Ясно, что сия процедура относилась к разряду абсолютно бессмысленных и запоздалых. Но, одновременно, все, кто был в силах оторвать взгляд от лежащего и переглянуться понимали: надо что-то делать.
Сан-Саныч рванулся было к висевшему на стене старинного образца
телефону, но, не дотянувшись до трубки, отдернул руку: уже вторую
неделю где-то в микрорайоне чинили порванный пьяным бульдозеристом
кабель и теперь даже из уличных автоматов позвонить было невозможно.

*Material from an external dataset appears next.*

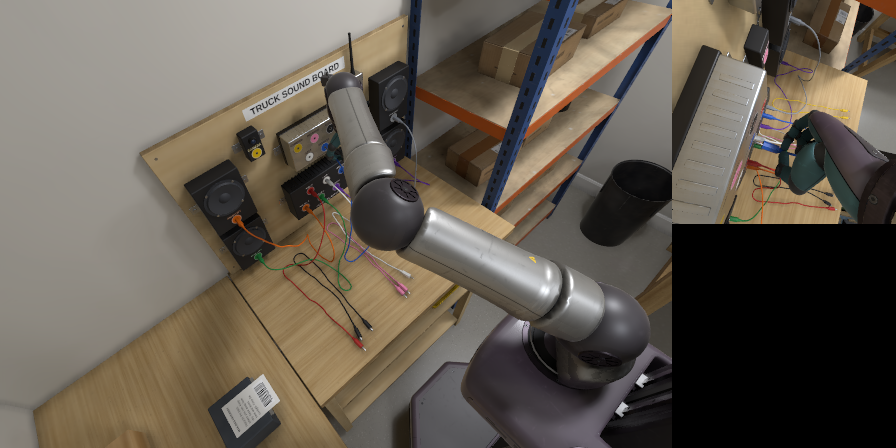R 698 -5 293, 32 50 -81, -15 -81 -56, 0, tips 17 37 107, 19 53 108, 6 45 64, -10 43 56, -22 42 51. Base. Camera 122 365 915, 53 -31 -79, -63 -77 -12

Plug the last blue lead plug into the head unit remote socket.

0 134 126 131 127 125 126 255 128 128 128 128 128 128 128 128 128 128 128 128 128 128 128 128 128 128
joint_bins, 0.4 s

Связь с внешним миром отсутствовала.
***
– Елизавета Петровна, – на правах неформальной старейшины
обратилась пришедшая в себя Ирина к экстрасенше Калининой, – у
вас есть знакомые в ближайшем отделении милиции. Вы бы сходили,
сообщили об этом…
– Да, да…
Лиза попятилась в открытую дверь своей комнаты, откуда
выглядывало полное ужаса личико ее проснувшейся богатенькой
клиентки Полины Штерн.
Через несколько секунд Лиза выскочила, переодетая из халата в
голубое платье и толкнулась в массивную дубовую дверь квартиры.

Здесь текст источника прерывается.